J I Hoff1, A A van den Plas, E A Wagemans, J J van Hilten.   

Abstract

Our objective was to develop parameters for objective ambulatory measurements of levodopa-induced dyskinesias (LID) in patients with Parkinson's disease (PD). Twenty-three PD patients with mild to severe LID were submitted to a standardized protocol of 1-minute recordings during rest, talking, stress, and four activities of daily life (ADL). Patients were simultaneously monitored with portable multi-channel accelerometry (four pairs of bi-axial sensors mounted onto the most affected arm, leg, and at the trunk) and recorded by video. LID severity was assessed with a modified Abnormal Involuntary Movement Scale (m-AIMS).

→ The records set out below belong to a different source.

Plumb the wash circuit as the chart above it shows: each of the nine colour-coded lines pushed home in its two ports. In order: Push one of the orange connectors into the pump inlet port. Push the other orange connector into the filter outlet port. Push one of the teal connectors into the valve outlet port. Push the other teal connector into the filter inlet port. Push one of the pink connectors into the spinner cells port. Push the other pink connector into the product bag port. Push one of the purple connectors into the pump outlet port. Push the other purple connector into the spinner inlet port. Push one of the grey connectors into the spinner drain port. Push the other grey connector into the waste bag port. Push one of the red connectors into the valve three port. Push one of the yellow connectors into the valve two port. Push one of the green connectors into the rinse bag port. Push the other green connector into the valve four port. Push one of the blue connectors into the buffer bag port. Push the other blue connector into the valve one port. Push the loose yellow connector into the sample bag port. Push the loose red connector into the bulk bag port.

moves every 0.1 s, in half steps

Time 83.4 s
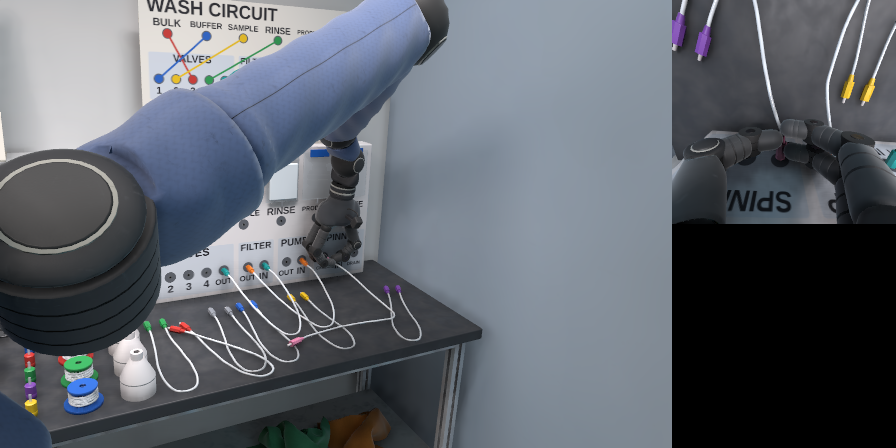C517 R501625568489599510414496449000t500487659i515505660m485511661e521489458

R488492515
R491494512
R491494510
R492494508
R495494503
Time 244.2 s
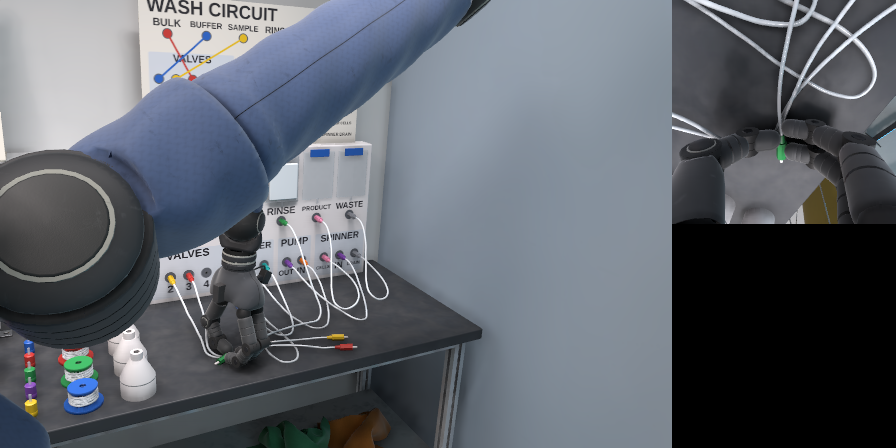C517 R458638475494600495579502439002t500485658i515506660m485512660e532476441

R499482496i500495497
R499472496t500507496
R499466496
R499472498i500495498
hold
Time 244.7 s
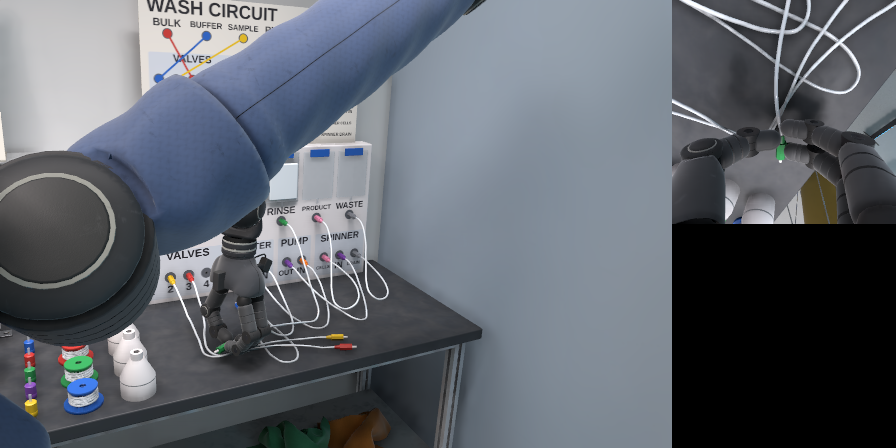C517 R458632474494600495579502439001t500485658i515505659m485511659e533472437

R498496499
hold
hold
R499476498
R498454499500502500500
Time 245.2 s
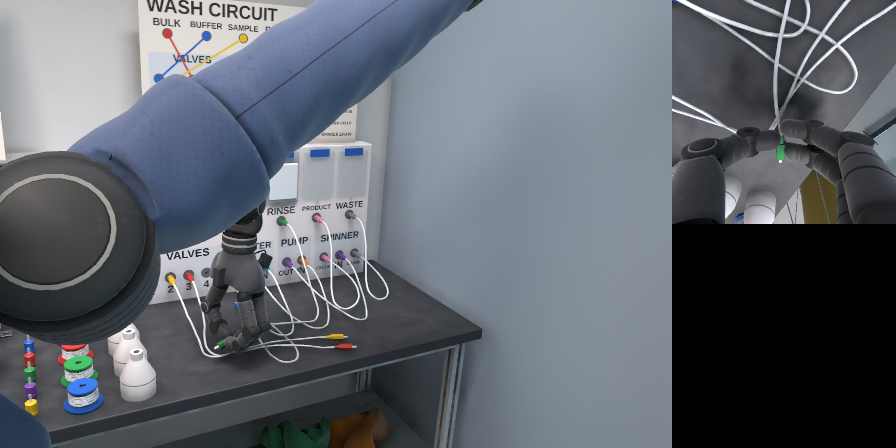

The signals were analyzed, and every 1/8-second interval the amplitude was obtained of the dominant frequency within 1-4 Hz and 4-8 Hz frequency bands (Amp1-4 and Amp4-8). For both measures, convergent validity, reproducibility, and responsiveness were determined. In absence of voluntary movements, a significant relation was found between Amp1-4 and Amp4-8 and m-AIMS. Repeated measurements during rest showed a high reproducibility (intraclass correlation coefficient = 0.90 [Amp1-4] and 0.86 [Amp4-8]). The extent to which LID increased with talking and stress correlated significantly (p = 0.02) between the objective and clinical measures (intraclass correlation for differences = 0.67). During ADL, LID occurred in a similar frequency band as voluntary movements and only Amp1-4 and Amp4-8 of the trunk and leg sensor remained highly correlated with m-AIMS. Although objective measures of LID are reliable and responsive, they fail to distinguish LID from voluntary movements. These measures are of value only when obtained during rest (all sensor sites) or during ADL when derived from those body segments that are normally not involved in these ADL tasks (trunk and leg).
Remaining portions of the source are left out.